Regelmäßige Aufklärung ist wichtig
Für den Arbeitgeber leiten sich aus den beiden Entscheidungen des BAG dringende Handlungsempfehlungen ab:
- Regelmäßig und rechtzeitig im Urlaubsjahr sollte er jeden einzelnen Arbeitnehmenden über den zum Zeitpunkt der Unterrichtung noch bestehenden Urlaubsanspruch aufklären und zur Einreichung des Urlaubs bis Jahresende auffordern. Dies sollte schriftlich erfolgen, damit der Arbeitgeber nachweisen kann, dass er seine Hinweispflicht erfüllt hat.

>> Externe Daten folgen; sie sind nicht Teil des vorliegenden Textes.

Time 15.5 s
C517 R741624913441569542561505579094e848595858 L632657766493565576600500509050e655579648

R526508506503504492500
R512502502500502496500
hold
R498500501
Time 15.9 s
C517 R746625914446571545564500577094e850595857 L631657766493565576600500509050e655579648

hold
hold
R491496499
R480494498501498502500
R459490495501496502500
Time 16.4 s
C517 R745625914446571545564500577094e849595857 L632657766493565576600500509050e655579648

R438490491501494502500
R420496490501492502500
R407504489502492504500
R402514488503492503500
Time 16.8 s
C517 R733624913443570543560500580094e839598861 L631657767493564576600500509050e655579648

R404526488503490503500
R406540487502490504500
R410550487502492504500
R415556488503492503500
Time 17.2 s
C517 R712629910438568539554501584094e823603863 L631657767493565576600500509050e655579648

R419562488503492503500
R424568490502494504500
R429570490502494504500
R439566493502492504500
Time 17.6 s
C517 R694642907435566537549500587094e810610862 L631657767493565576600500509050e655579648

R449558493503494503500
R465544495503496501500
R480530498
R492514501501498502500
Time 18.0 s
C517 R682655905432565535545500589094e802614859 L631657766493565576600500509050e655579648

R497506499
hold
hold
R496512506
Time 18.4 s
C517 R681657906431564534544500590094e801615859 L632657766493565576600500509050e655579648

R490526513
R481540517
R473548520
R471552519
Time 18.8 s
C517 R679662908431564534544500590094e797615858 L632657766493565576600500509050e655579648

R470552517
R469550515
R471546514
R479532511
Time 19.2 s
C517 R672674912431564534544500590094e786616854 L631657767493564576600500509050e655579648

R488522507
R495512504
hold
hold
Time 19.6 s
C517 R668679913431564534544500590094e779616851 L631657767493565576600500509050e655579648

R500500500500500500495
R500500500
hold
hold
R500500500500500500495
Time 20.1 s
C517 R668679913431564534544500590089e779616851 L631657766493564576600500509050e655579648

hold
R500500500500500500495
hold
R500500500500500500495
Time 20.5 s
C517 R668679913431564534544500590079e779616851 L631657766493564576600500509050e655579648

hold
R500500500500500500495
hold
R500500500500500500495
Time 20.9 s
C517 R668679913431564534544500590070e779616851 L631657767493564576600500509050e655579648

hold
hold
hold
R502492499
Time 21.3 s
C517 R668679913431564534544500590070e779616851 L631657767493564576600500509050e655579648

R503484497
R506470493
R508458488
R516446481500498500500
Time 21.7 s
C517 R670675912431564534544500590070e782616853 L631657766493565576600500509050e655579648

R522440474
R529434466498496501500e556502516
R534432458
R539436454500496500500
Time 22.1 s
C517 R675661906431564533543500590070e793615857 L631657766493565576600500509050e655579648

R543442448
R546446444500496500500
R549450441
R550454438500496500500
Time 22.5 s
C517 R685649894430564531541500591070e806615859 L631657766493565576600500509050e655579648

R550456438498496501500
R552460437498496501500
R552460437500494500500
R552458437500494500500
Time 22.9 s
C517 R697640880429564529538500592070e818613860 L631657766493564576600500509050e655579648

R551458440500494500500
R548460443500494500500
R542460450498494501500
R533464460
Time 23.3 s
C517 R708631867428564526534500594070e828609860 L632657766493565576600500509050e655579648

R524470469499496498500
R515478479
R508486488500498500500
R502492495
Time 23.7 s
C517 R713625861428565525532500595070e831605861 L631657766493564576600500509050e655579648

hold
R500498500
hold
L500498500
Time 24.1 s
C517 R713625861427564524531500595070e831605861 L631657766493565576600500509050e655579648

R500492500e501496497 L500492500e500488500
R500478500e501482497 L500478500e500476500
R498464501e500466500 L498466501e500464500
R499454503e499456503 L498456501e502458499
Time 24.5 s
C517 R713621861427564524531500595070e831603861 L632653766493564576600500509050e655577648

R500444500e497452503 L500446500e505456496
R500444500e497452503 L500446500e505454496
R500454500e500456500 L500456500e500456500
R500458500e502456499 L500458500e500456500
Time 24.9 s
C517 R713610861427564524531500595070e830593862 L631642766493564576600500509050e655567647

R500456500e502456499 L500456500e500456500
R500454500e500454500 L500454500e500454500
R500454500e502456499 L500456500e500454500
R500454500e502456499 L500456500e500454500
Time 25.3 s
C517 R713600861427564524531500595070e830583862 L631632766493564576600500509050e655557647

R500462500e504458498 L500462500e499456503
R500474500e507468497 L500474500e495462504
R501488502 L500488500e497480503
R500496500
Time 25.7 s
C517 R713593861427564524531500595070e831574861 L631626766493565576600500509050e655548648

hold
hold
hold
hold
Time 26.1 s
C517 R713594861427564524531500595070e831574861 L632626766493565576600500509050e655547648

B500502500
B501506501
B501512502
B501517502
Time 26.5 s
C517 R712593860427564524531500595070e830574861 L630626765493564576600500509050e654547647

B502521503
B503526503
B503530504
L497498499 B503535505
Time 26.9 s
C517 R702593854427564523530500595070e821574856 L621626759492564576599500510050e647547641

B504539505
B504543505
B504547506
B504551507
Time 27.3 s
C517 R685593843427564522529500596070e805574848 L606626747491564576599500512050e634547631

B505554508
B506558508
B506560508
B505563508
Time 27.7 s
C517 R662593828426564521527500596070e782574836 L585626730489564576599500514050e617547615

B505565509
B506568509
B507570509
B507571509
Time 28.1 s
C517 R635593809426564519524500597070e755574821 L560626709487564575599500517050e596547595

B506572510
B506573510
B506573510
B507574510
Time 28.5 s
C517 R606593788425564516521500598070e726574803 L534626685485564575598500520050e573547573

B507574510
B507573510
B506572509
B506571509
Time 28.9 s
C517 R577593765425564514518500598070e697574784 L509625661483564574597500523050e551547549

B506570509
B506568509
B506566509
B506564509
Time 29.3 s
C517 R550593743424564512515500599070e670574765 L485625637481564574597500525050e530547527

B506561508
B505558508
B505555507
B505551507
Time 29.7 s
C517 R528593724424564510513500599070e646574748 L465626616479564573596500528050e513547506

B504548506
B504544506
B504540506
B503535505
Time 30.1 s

- Einen Zeitpunkt zur Aufklärung hat der Gesetzgeber für die Hinweispflicht nicht festgelegt – und weder die aktuellen Entscheidungen des BAG noch solche aus der Vergangenheit haben das konkretisiert. Es liegt aber im Interesse des Arbeitgebers, den Arbeitnehmenden so früh wie möglich, mindestens aber in der ersten Jahreshälfte, über seine Rechte und Pflichten zur Inanspruchnahme des Urlaubs zu unterrichten, um ihn in die Lage zu versetzen, Jahresurlaub anzumelden. Mit Hinblick auf langandauernde Erkrankungen von Beschäftigten ist sogar die Aufklärung gleich zu Jahresbeginn angeraten, um einem Aussetzen der Verfallfrist für Urlaubsansprüche im Erkrankungsjahr entgegenzuwirken.
- Personalabteilungen müssen die Aufklärung über Urlaubsansprüche in vielen Fällen überarbeiten. Das Thema Verjährungsfrist ist bisher kaum Gegenstand richterlicher Entscheidungen gewesen. Nur mit umfassenden Hinweisen kann die Verjährung nicht genommenen Urlaubs im laufenden Arbeitsverhältnis sichergestellt werden.